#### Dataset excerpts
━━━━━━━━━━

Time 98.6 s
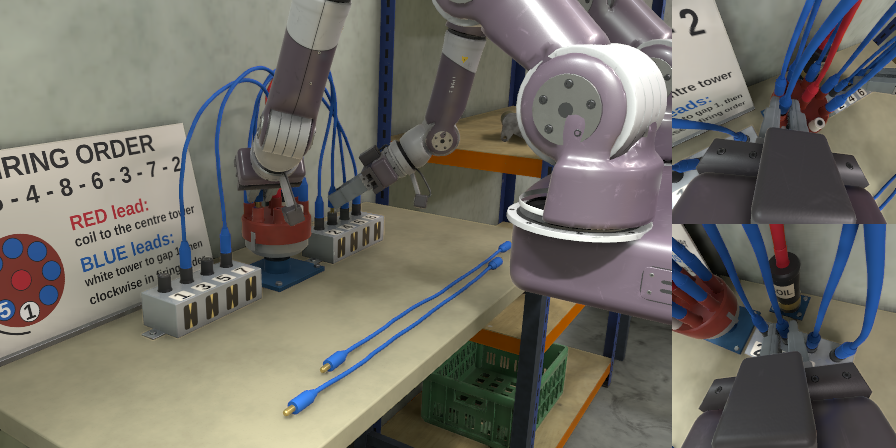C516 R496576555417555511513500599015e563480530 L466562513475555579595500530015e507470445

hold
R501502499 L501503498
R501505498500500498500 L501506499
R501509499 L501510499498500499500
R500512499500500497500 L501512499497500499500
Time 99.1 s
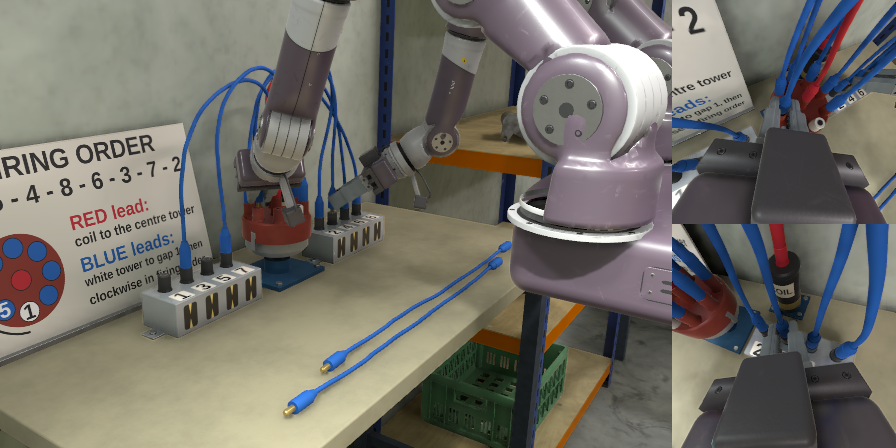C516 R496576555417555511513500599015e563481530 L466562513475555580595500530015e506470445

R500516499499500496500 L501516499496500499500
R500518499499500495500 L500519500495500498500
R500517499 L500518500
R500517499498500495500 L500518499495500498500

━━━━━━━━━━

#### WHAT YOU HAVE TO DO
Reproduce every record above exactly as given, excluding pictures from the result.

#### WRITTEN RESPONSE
Time 98.6 s
C516 R496576555417555511513500599015e563480530 L466562513475555579595500530015e507470445

hold
R501502499 L501503498
R501505498500500498500 L501506499
R501509499 L501510499498500499500
R500512499500500497500 L501512499497500499500
Time 99.1 s
C516 R496576555417555511513500599015e563481530 L466562513475555580595500530015e506470445

R500516499499500496500 L501516499496500499500
R500518499499500495500 L500519500495500498500
R500517499 L500518500
R500517499498500495500 L500518499495500498500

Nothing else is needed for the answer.